Reuben next turned his attention to the some sixty million African-American Negroes, a lapsed population sustained on the naiveté of the authentic population. Some lived in cities, some did not. Some went willingly into the pipeline. Some did not. Meantime, his agents had unearthed large numbers of feminists, New York lawyers, several hundred necrophiliacs, twenty-eight cannibals, and one individual whose proclivities lay outside the reach of a standard dictionary.

Reuben then acquires Canada, unites with Eastern Europe, and engages in a series of tempestuous negotiations with the Russians in an effort to have them join the Confederation. He also demands and receives “a full retrospective refund from Tel Aviv,” to pay back all the tens of billions of dollars America had given to Israel over the decades (though not without surviving several assassination attempts).

Thus begins Reuben’s chairmanship of The Station.

So, in all, does Rueben manage to turn the world around? And what do The Fates have in store for him in the end?

Reuben reminds one of Ayn Rand’s John Galt: super-talented, intelligent, and wealthy, with a strong vision of what the future should be like and the will and means to carry it out. Unlike Rand’s, his vision of the future is strongly racially based. And although Mr. Perdue spares us the gory details, it is quite clear that the revolution he has in mind will not occur without breaking some eggs — quite a few eggs. (See Greg Johnson’s “The Cleanse” for a proposal for “a well-planned, orderly, and humane process of ethnic cleansing.”)

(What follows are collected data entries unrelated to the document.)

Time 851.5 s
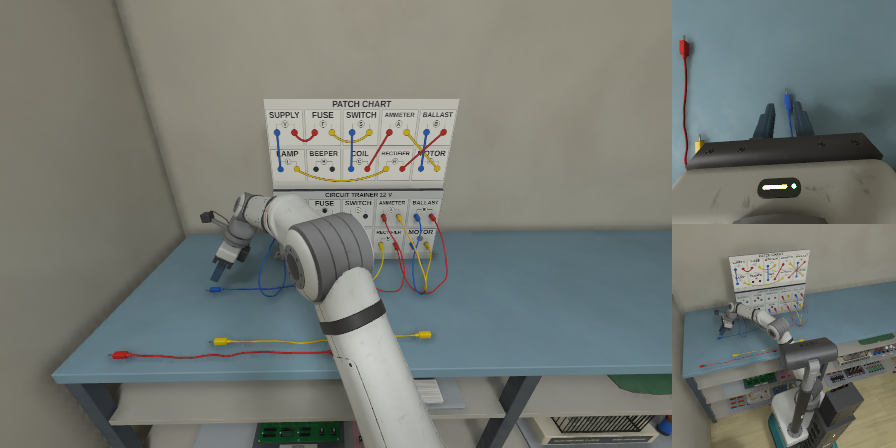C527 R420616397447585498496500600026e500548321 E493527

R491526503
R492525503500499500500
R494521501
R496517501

One of The Churl’s favorite historical personages is Empedocles, an ancient Greek pre-Socratic thinker: a real man, but a man shrouded in lore. According to legend, the sage plunged himself into the active volcano of Mount Etna, in Sicily, in order to prove himself immortal.

Empedocles, like Rueben, was both a man of science and a philosopher. And, let us just say that, like that eccentric Grecian of old, Rueben’s life and his great and terrible deeds, and his surmised death, will henceforth forever be the stuff of myth.